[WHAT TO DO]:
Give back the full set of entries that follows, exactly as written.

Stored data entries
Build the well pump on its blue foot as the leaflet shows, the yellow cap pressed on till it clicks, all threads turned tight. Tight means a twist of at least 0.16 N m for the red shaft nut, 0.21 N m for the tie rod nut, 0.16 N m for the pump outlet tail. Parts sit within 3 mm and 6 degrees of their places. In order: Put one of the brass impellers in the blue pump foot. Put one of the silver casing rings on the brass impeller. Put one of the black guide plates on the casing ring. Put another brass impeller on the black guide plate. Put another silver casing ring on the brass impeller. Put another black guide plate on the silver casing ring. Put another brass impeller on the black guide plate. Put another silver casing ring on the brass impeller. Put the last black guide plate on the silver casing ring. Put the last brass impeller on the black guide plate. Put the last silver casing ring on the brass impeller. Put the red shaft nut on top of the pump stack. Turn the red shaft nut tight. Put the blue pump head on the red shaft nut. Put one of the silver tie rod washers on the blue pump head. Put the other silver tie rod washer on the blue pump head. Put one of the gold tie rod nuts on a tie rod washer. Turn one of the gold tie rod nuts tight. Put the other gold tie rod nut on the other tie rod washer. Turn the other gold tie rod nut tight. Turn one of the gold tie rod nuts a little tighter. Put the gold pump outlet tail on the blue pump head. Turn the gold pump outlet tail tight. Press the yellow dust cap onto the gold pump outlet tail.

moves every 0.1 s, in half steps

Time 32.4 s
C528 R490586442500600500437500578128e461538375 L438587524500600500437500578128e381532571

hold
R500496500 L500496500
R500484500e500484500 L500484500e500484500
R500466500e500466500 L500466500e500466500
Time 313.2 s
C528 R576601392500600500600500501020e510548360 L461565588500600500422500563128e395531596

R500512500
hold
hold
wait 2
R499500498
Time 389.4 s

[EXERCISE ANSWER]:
Build the well pump on its blue foot as the leaflet shows, the yellow cap pressed on till it clicks, all threads turned tight. Tight means a twist of at least 0.16 N m for the red shaft nut, 0.21 N m for the tie rod nut, 0.16 N m for the pump outlet tail. Parts sit within 3 mm and 6 degrees of their places. In order: Put one of the brass impellers in the blue pump foot. Put one of the silver casing rings on the brass impeller. Put one of the black guide plates on the casing ring. Put another brass impeller on the black guide plate. Put another silver casing ring on the brass impeller. Put another black guide plate on the silver casing ring. Put another brass impeller on the black guide plate. Put another silver casing ring on the brass impeller. Put the last black guide plate on the silver casing ring. Put the last brass impeller on the black guide plate. Put the last silver casing ring on the brass impeller. Put the red shaft nut on top of the pump stack. Turn the red shaft nut tight. Put the blue pump head on the red shaft nut. Put one of the silver tie rod washers on the blue pump head. Put the other silver tie rod washer on the blue pump head. Put one of the gold tie rod nuts on a tie rod washer. Turn one of the gold tie rod nuts tight. Put the other gold tie rod nut on the other tie rod washer. Turn the other gold tie rod nut tight. Turn one of the gold tie rod nuts a little tighter. Put the gold pump outlet tail on the blue pump head. Turn the gold pump outlet tail tight. Press the yellow dust cap onto the gold pump outlet tail.

moves every 0.1 s, in half steps

Time 32.4 s
C528 R490586442500600500437500578128e461538375 L438587524500600500437500578128e381532571

hold
R500496500 L500496500
R500484500e500484500 L500484500e500484500
R500466500e500466500 L500466500e500466500
Time 313.2 s
C528 R576601392500600500600500501020e510548360 L461565588500600500422500563128e395531596

R500512500
hold
hold
wait 2
R499500498
Time 389.4 s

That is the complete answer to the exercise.